Pada periode ‘Ramayana’ ‘Dasaratha’ ayah dari ‘Dewa Rama’, memiliki tiga istri. Dalam ‘Mahabharata’ raja ‘Pandu’ dan tuan Krishna memiliki lebih dari satu istri. Arjuna menikah dengan Dropadi, Subadra, Ulapi dan Uttara. Hukum Hindu kuno tidak pernah menganggap praktik poligami sebagai tidak bermoral. Pada zaman kuno, poligami ada di mana-mana dan disetujui oleh teks serta kebiasaan.

Namun berdasarkan UU Perkawinan Hindu tahun 1955, jenis perkawinan poligami tidak diakui di kalangan umat Hindu. Serikat poligami tidak lagi sah berdasarkan Undang-Undang ini. Hukum Hindu modern memberikan hukuman kepada orang Hindu yang menikah secara poligami. Namun demikian, Poligami telah ditafsirkan sebagai kebiasaan kuno dan masih lazim di beberapa bagian India. Poligami cenderung bertahan dalam masyarakat Bhutan, meskipun upaya terbaik negara untuk mengurangi jumlah istri.
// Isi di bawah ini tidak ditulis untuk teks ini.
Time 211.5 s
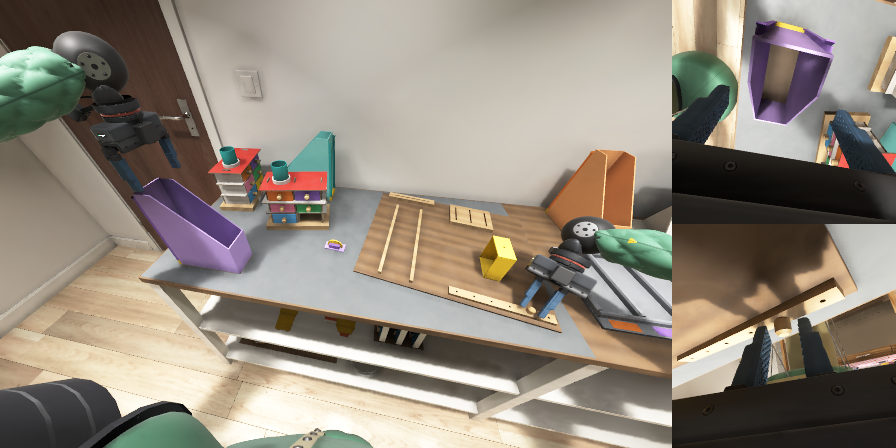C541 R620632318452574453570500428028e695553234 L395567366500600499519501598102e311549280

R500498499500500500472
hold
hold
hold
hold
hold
Ketidakmampuan perempuan untuk menanggung masalah laki-laki dianggap sebagai alasan vital praktik poligami. Dipercaya secara luas di kalangan umat Hindu bahwa seorang Hindu tidak boleh mati tanpa seorang anak laki-laki dan oleh karena itu kegagalan istri untuk menghasilkan seorang anak laki-laki mengharuskan suami untuk mengambil beberapa istri untuk mendapatkan seorang anak laki-laki yang dapat melanjutkan garis keturunannya. dengan persembahan pindas untuk memberikan ketenangan jiwanya. Selain itu, sensualitas laki-laki, perempuan yang cepat menua, sebab-sebab ekonomi, rasa gengsi, ketimpangan rasio jenis kelamin dan lain-lain juga dianggap sebagai penyebab poligami.